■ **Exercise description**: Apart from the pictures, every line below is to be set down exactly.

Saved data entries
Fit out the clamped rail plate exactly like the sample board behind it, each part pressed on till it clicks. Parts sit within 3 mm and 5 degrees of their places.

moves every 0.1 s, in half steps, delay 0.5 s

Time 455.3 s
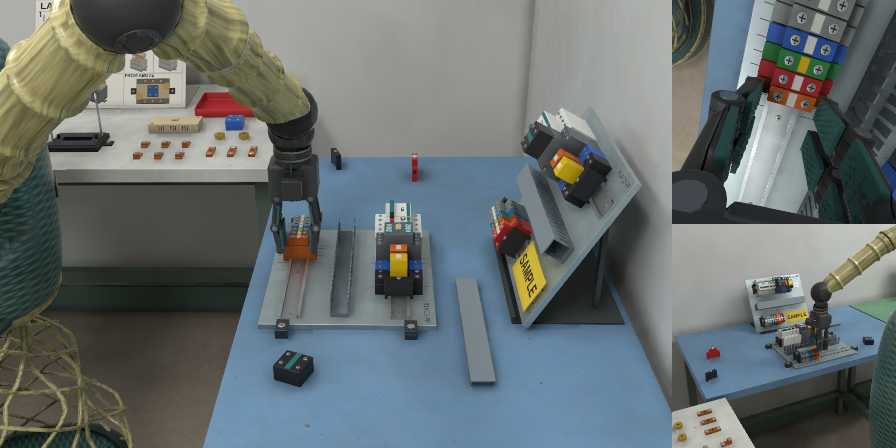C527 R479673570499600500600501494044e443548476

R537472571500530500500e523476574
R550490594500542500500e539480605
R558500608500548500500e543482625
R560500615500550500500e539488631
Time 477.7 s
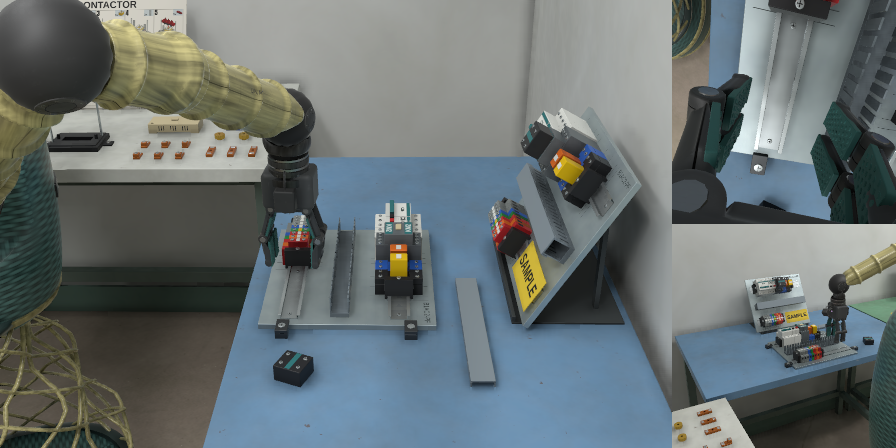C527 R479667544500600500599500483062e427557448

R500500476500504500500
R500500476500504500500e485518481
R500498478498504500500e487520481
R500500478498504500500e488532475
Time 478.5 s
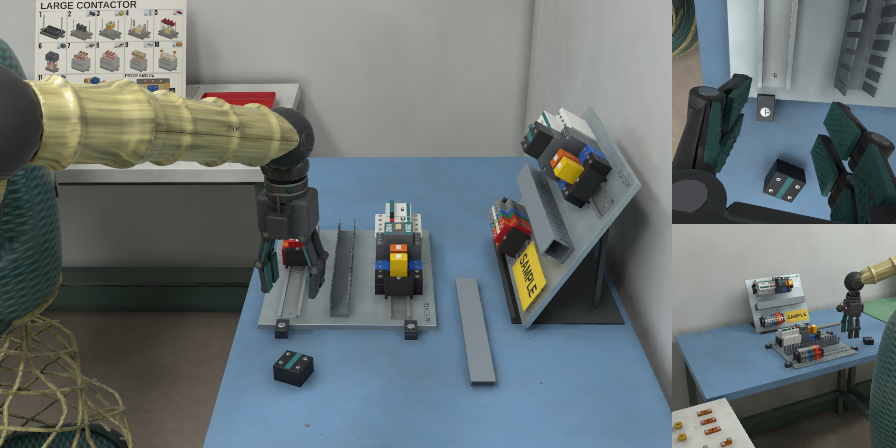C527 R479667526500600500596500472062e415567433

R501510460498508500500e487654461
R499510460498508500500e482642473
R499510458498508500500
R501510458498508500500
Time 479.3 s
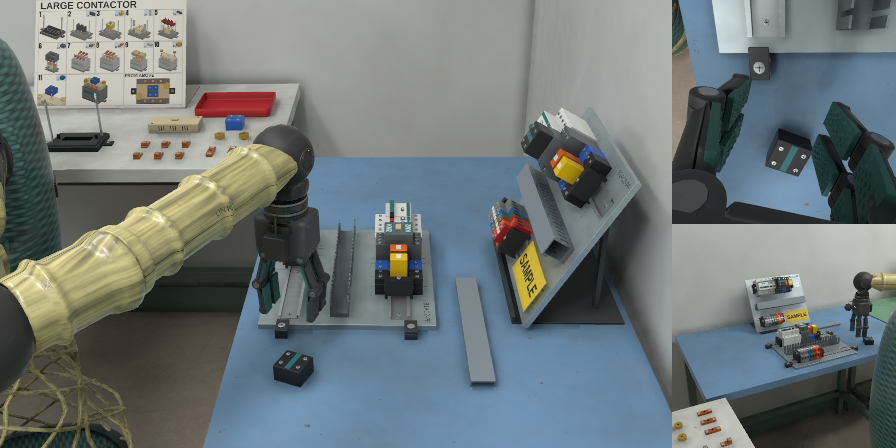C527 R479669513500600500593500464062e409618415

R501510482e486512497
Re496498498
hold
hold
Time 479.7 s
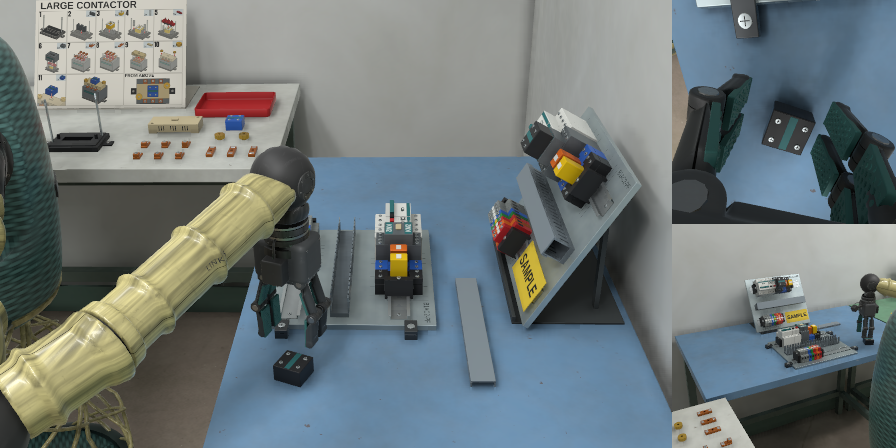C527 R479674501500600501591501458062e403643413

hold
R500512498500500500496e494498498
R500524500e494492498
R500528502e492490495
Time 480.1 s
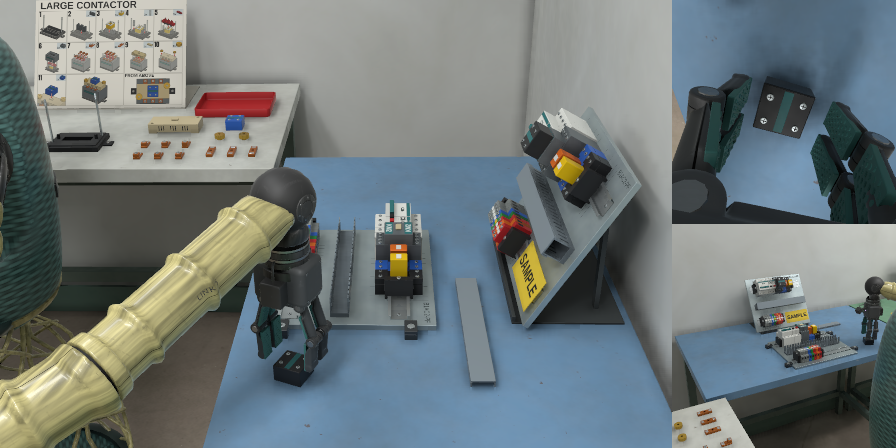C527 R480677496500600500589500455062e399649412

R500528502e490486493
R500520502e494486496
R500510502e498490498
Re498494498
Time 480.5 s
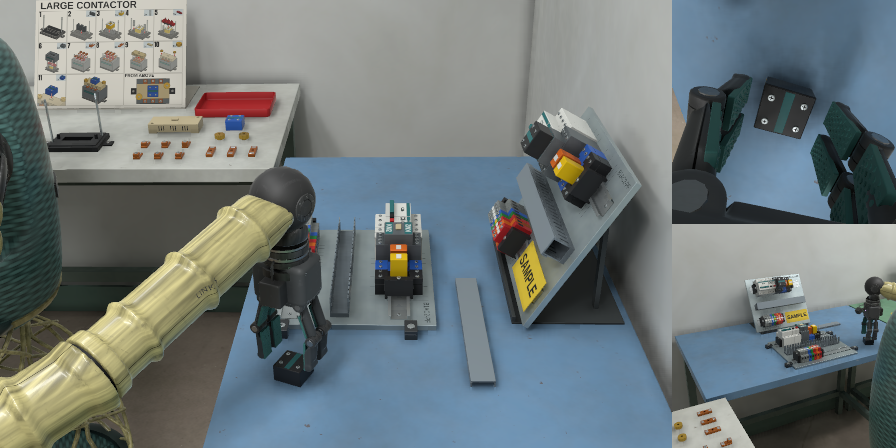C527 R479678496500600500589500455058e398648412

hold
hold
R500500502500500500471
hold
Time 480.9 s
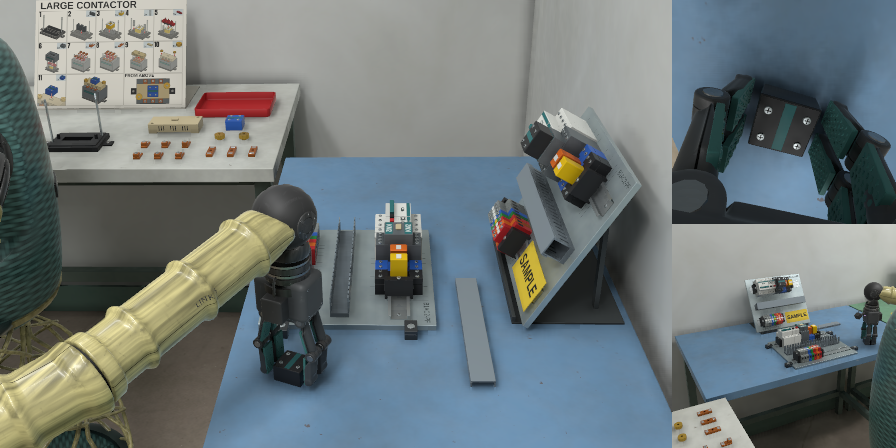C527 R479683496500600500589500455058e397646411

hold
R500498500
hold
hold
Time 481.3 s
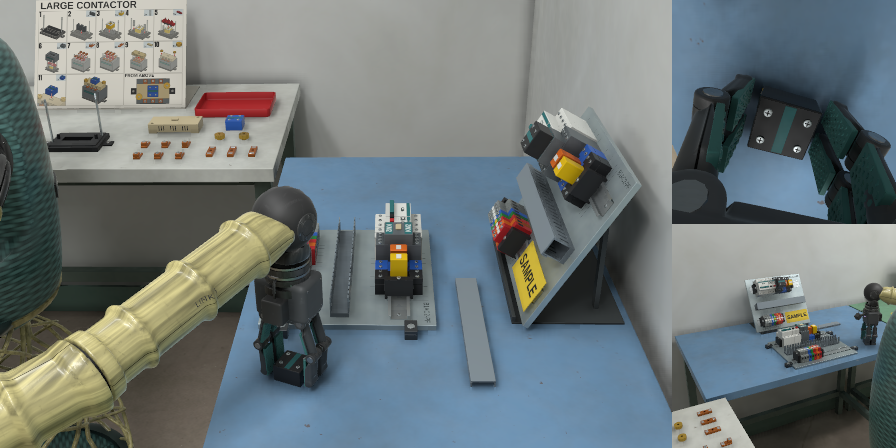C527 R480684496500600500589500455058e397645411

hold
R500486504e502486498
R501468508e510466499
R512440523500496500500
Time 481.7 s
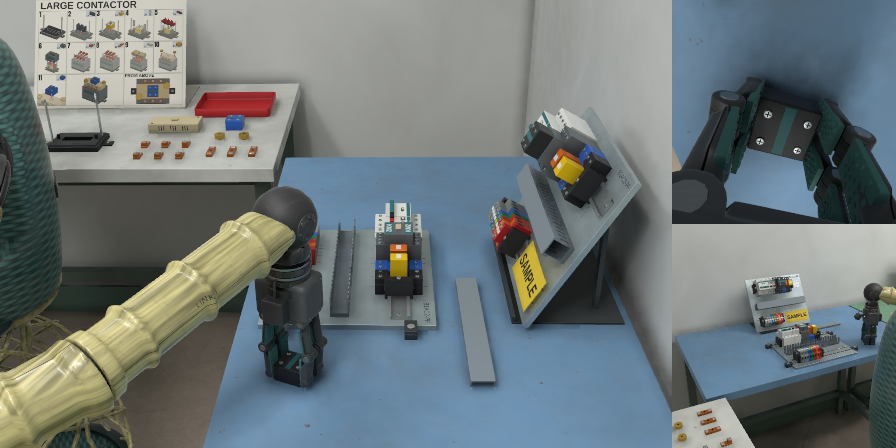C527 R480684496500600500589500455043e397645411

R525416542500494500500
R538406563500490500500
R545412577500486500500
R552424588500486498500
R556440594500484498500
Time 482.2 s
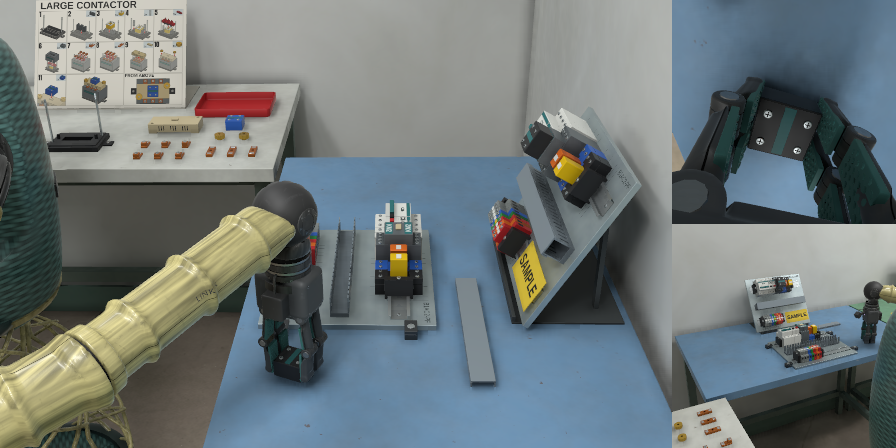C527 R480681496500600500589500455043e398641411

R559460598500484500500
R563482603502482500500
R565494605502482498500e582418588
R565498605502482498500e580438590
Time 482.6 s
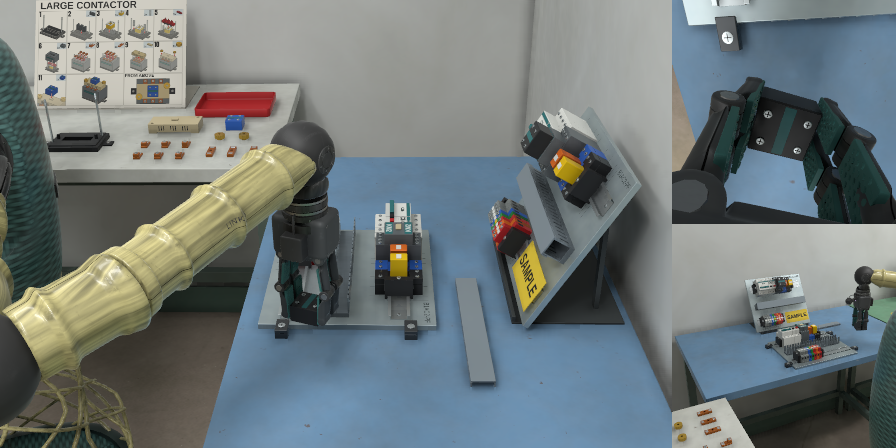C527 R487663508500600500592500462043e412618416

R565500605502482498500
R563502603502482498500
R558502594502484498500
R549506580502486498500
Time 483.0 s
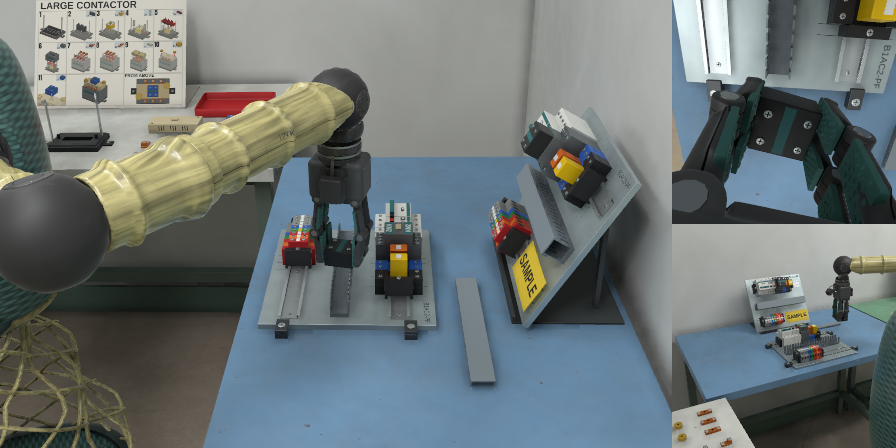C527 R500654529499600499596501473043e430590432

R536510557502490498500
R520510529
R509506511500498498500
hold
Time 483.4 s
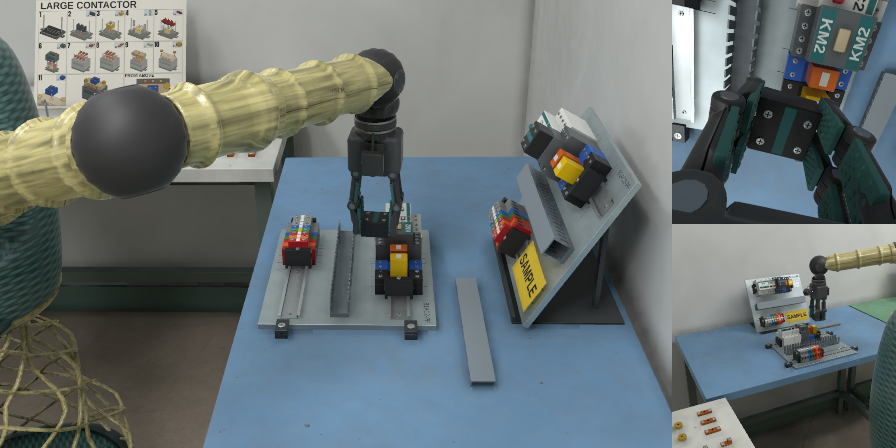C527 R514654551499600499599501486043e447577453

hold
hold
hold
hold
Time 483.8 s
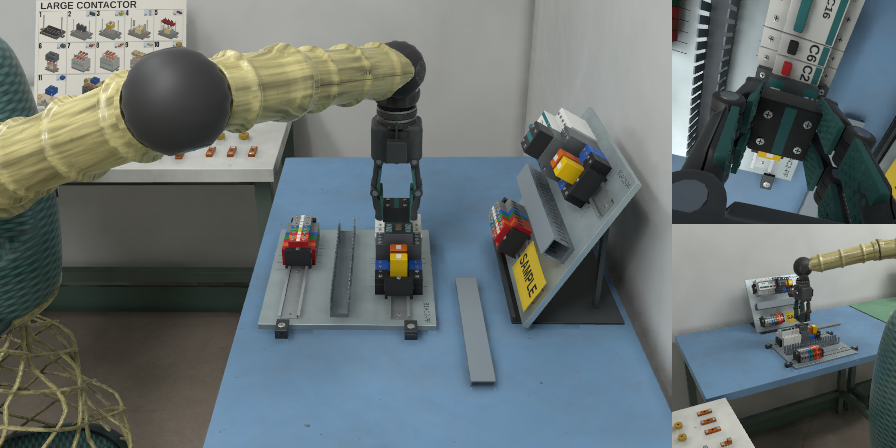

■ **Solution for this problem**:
Fit out the clamped rail plate exactly like the sample board behind it, each part pressed on till it clicks. Parts sit within 3 mm and 5 degrees of their places.

moves every 0.1 s, in half steps, delay 0.5 s

Time 455.3 s
C527 R479673570499600500600501494044e443548476

R537472571500530500500e523476574
R550490594500542500500e539480605
R558500608500548500500e543482625
R560500615500550500500e539488631
Time 477.7 s
C527 R479667544500600500599500483062e427557448

R500500476500504500500
R500500476500504500500e485518481
R500498478498504500500e487520481
R500500478498504500500e488532475
Time 478.5 s
C527 R479667526500600500596500472062e415567433

R501510460498508500500e487654461
R499510460498508500500e482642473
R499510458498508500500
R501510458498508500500
Time 479.3 s
C527 R479669513500600500593500464062e409618415

R501510482e486512497
Re496498498
hold
hold
Time 479.7 s
C527 R479674501500600501591501458062e403643413

hold
R500512498500500500496e494498498
R500524500e494492498
R500528502e492490495
Time 480.1 s
C527 R480677496500600500589500455062e399649412

R500528502e490486493
R500520502e494486496
R500510502e498490498
Re498494498
Time 480.5 s
C527 R479678496500600500589500455058e398648412

hold
hold
R500500502500500500471
hold
Time 480.9 s
C527 R479683496500600500589500455058e397646411

hold
R500498500
hold
hold
Time 481.3 s
C527 R480684496500600500589500455058e397645411

hold
R500486504e502486498
R501468508e510466499
R512440523500496500500
Time 481.7 s
C527 R480684496500600500589500455043e397645411

R525416542500494500500
R538406563500490500500
R545412577500486500500
R552424588500486498500
R556440594500484498500
Time 482.2 s
C527 R480681496500600500589500455043e398641411

R559460598500484500500
R563482603502482500500
R565494605502482498500e582418588
R565498605502482498500e580438590
Time 482.6 s
C527 R487663508500600500592500462043e412618416

R565500605502482498500
R563502603502482498500
R558502594502484498500
R549506580502486498500
Time 483.0 s
C527 R500654529499600499596501473043e430590432

R536510557502490498500
R520510529
R509506511500498498500
hold
Time 483.4 s
C527 R514654551499600499599501486043e447577453

hold
hold
hold
hold
Time 483.8 s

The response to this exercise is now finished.